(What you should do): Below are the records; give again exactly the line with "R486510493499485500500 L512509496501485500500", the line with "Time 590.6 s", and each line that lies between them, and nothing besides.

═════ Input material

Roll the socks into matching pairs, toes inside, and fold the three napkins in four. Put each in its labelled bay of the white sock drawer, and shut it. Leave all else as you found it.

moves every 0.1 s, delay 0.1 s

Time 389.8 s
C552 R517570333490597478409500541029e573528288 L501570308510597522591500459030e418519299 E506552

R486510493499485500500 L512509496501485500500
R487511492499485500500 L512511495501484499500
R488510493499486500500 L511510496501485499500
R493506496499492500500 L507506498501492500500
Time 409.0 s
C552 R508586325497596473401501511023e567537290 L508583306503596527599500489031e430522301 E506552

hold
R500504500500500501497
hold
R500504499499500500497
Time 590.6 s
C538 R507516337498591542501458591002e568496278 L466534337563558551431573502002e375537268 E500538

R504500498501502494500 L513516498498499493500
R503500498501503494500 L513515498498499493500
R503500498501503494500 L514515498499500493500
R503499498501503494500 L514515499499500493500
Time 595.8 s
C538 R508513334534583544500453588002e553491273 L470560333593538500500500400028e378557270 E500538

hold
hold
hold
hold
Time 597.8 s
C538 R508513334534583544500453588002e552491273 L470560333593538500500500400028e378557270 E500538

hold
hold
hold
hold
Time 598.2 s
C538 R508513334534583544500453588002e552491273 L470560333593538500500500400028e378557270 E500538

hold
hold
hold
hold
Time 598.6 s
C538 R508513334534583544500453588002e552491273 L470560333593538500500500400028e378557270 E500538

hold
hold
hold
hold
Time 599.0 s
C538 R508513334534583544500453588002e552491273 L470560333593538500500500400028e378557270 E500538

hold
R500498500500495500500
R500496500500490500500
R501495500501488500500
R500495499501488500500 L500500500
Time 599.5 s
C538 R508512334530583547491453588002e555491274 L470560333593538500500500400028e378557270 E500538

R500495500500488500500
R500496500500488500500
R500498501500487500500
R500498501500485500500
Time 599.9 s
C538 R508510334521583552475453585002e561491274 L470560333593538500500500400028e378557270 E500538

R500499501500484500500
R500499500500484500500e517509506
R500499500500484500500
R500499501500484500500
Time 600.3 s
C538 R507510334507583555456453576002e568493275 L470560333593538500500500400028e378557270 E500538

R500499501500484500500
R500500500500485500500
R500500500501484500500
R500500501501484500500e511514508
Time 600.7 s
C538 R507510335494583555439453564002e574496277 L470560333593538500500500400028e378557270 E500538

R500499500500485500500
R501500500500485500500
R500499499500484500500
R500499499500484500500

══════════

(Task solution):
R486510493499485500500 L512509496501485500500
R487511492499485500500 L512511495501484499500
R488510493499486500500 L511510496501485499500
R493506496499492500500 L507506498501492500500
Time 409.0 s
C552 R508586325497596473401501511023e567537290 L508583306503596527599500489031e430522301 E506552

hold
R500504500500500501497
hold
R500504499499500500497
Time 590.6 s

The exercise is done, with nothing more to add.